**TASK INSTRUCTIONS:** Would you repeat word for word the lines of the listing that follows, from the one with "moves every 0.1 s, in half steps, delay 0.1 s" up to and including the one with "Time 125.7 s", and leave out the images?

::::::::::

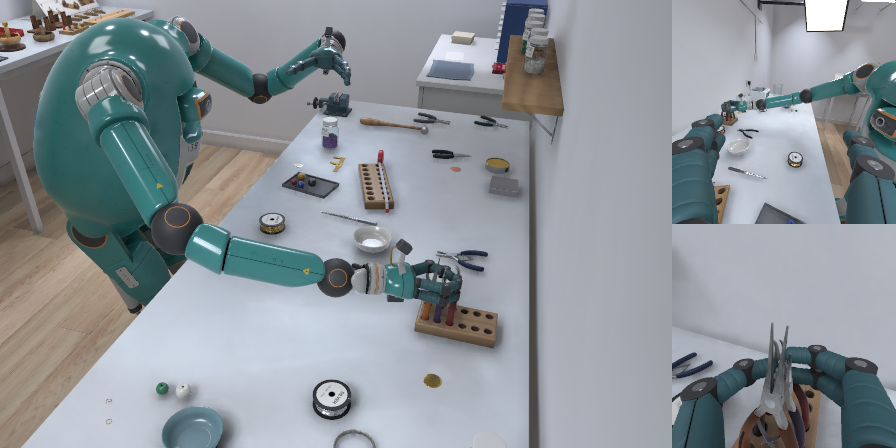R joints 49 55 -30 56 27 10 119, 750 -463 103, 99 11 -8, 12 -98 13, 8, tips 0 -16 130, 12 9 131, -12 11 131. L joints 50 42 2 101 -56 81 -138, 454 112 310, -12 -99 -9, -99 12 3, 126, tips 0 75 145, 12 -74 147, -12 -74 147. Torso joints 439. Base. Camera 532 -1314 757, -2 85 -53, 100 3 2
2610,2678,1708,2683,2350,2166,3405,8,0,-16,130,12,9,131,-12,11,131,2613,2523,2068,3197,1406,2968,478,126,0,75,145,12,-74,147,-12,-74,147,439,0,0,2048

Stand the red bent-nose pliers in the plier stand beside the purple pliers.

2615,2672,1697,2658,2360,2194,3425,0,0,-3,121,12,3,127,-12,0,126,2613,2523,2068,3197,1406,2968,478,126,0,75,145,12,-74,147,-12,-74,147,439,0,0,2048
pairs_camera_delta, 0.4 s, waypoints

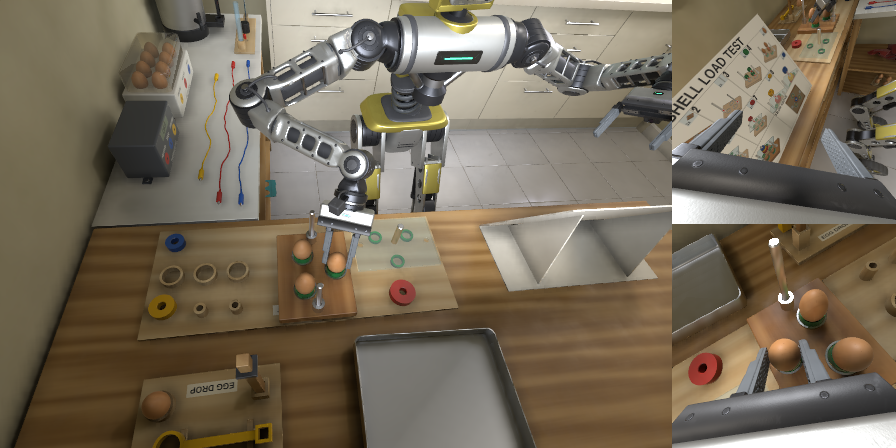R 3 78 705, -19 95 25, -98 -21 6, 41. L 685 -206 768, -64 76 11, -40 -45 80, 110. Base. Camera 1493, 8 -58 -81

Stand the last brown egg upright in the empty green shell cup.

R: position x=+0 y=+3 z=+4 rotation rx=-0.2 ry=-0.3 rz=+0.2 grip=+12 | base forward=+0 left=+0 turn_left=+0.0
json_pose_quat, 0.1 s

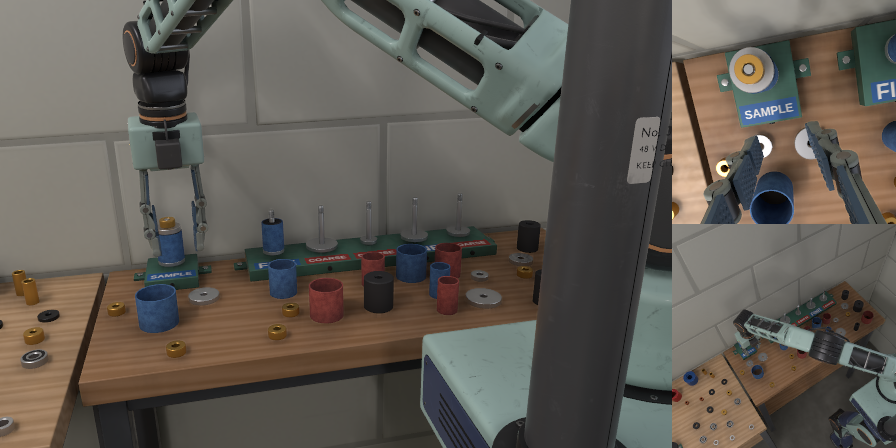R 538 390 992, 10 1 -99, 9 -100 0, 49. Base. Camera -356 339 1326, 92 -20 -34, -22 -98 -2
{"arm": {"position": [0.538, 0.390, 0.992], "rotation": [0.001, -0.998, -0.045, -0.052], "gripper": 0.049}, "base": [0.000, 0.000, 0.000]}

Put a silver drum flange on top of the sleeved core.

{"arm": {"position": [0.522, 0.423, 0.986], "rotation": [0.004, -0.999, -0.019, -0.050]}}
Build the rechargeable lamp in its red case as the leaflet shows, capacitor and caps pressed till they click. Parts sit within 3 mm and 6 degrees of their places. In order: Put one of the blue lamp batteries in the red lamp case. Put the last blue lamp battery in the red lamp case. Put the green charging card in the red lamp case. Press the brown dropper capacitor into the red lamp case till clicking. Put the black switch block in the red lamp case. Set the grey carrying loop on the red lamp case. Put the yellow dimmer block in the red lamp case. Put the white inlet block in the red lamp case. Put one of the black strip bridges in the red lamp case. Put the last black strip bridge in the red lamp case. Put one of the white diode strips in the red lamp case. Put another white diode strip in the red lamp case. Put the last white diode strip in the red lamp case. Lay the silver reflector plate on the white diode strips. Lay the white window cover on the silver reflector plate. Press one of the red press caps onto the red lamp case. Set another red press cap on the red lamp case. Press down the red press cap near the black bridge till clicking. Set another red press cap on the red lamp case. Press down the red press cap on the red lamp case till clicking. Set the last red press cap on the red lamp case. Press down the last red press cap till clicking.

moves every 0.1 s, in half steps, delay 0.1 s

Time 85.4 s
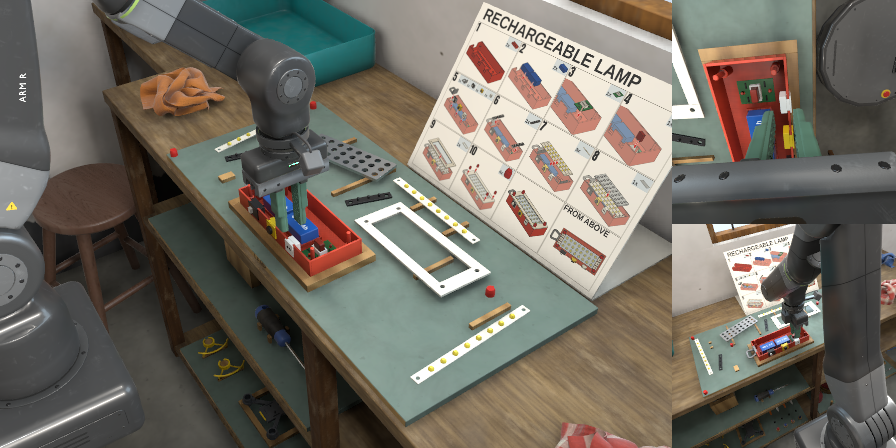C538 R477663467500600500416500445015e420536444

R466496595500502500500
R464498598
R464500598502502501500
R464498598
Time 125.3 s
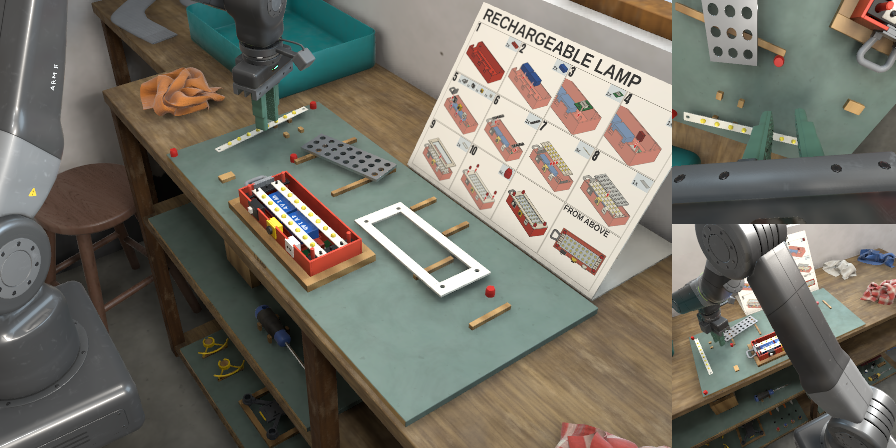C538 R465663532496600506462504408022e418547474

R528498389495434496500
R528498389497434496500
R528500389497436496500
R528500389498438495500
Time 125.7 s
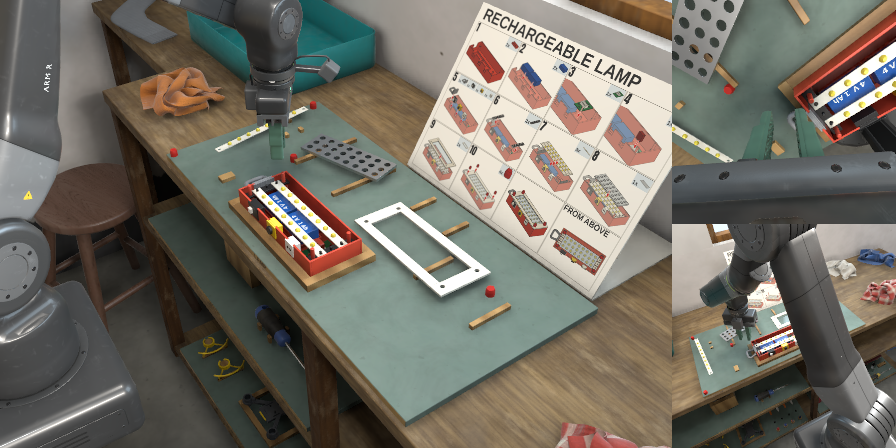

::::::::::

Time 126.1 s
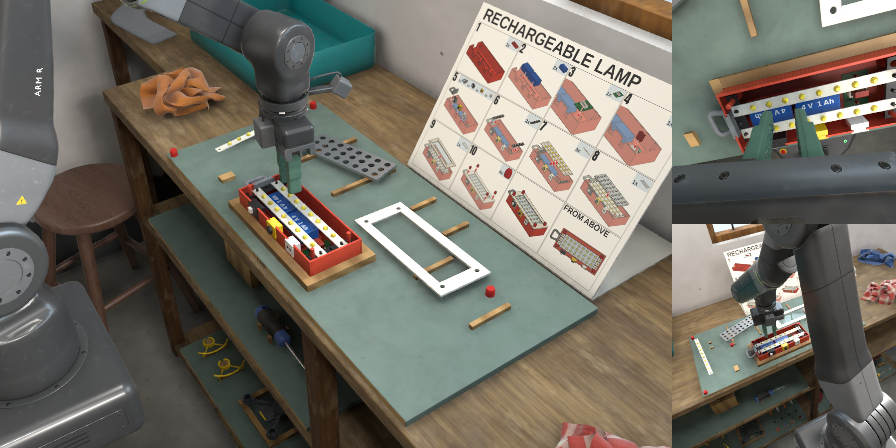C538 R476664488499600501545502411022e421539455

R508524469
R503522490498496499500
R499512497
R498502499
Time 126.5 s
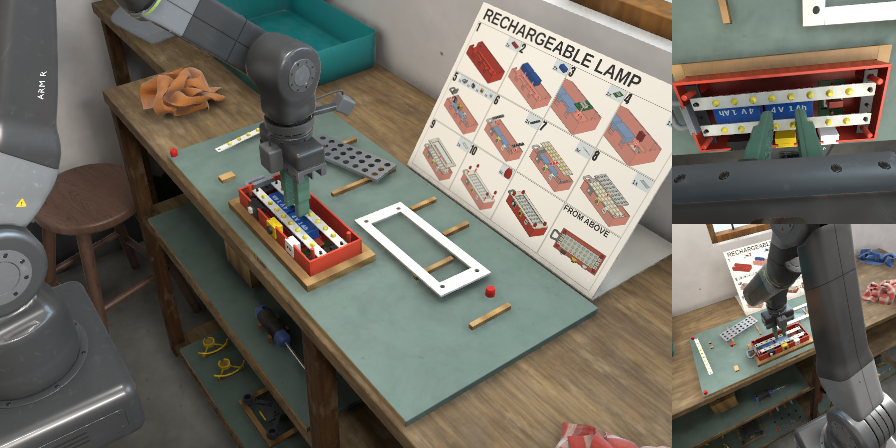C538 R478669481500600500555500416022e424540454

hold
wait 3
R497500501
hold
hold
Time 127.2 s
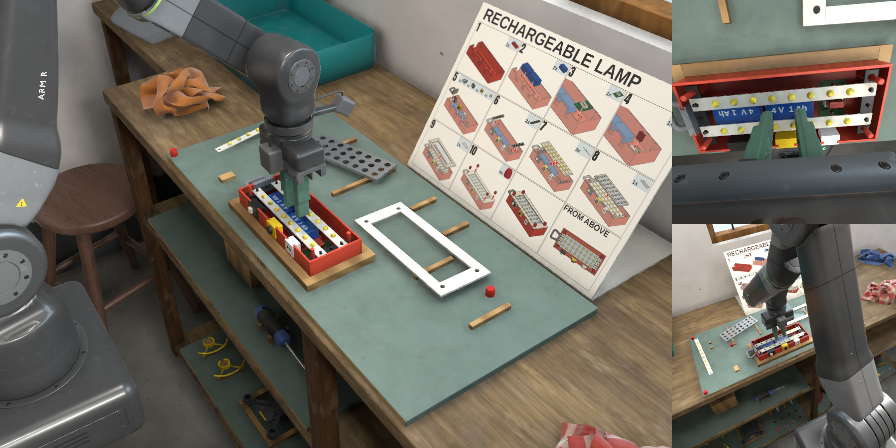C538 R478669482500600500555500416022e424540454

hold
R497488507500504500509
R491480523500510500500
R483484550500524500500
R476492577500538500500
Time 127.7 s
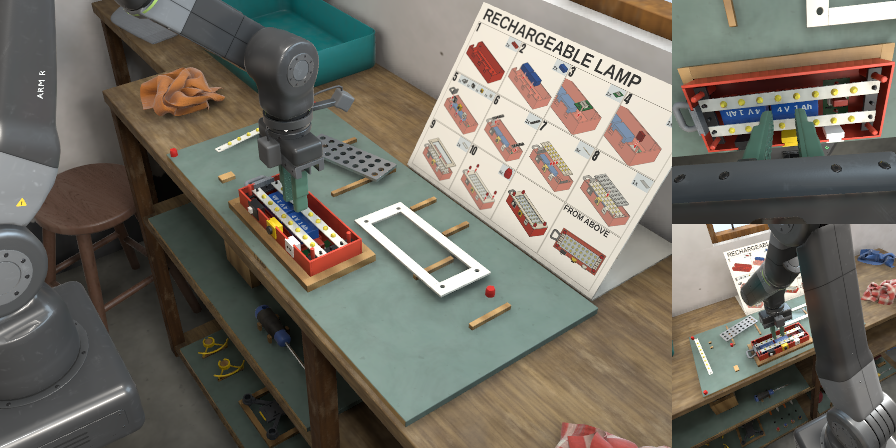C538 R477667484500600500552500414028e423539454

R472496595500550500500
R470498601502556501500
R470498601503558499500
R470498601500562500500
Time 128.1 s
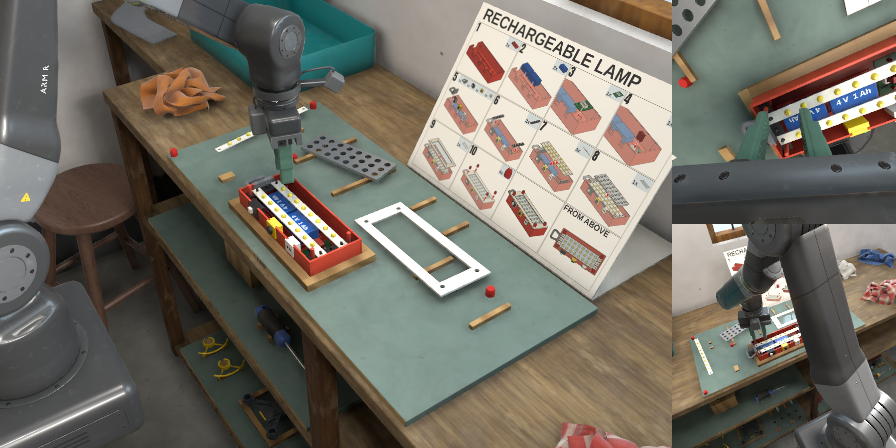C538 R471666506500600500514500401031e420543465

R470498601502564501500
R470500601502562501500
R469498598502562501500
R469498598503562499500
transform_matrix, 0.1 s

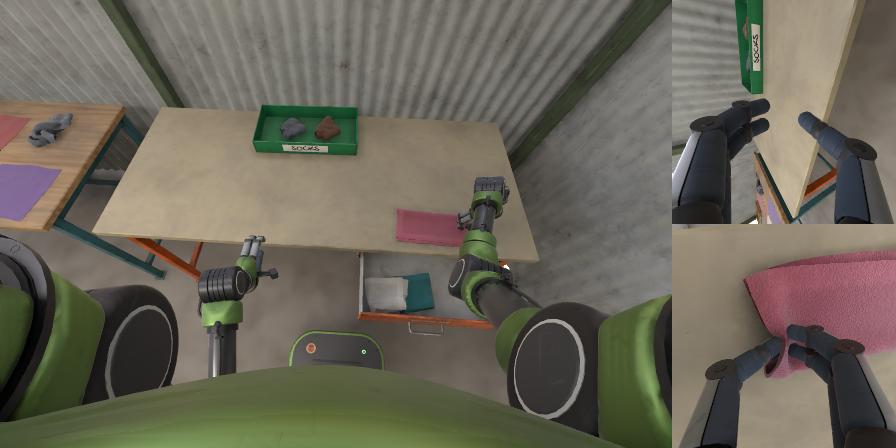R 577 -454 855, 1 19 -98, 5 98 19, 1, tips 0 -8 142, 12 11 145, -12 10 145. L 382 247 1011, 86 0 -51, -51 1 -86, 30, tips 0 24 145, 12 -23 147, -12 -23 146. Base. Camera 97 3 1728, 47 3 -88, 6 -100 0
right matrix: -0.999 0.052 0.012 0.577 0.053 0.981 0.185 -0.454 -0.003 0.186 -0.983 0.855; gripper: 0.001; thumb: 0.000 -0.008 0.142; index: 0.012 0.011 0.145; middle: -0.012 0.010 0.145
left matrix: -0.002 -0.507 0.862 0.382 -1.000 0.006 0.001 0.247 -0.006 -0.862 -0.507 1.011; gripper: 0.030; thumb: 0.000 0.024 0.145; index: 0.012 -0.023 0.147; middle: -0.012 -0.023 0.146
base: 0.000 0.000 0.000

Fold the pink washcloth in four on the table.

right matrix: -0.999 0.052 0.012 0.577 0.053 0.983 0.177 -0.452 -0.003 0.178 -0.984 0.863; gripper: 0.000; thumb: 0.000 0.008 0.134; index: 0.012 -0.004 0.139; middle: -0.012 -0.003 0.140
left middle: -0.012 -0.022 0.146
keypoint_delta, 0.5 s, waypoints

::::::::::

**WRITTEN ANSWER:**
moves every 0.1 s, in half steps, delay 0.1 s

Time 85.4 s
C538 R477663467500600500416500445015e420536444

R466496595500502500500
R464498598
R464500598502502501500
R464498598
Time 125.3 s
C538 R465663532496600506462504408022e418547474

R528498389495434496500
R528498389497434496500
R528500389497436496500
R528500389498438495500
Time 125.7 s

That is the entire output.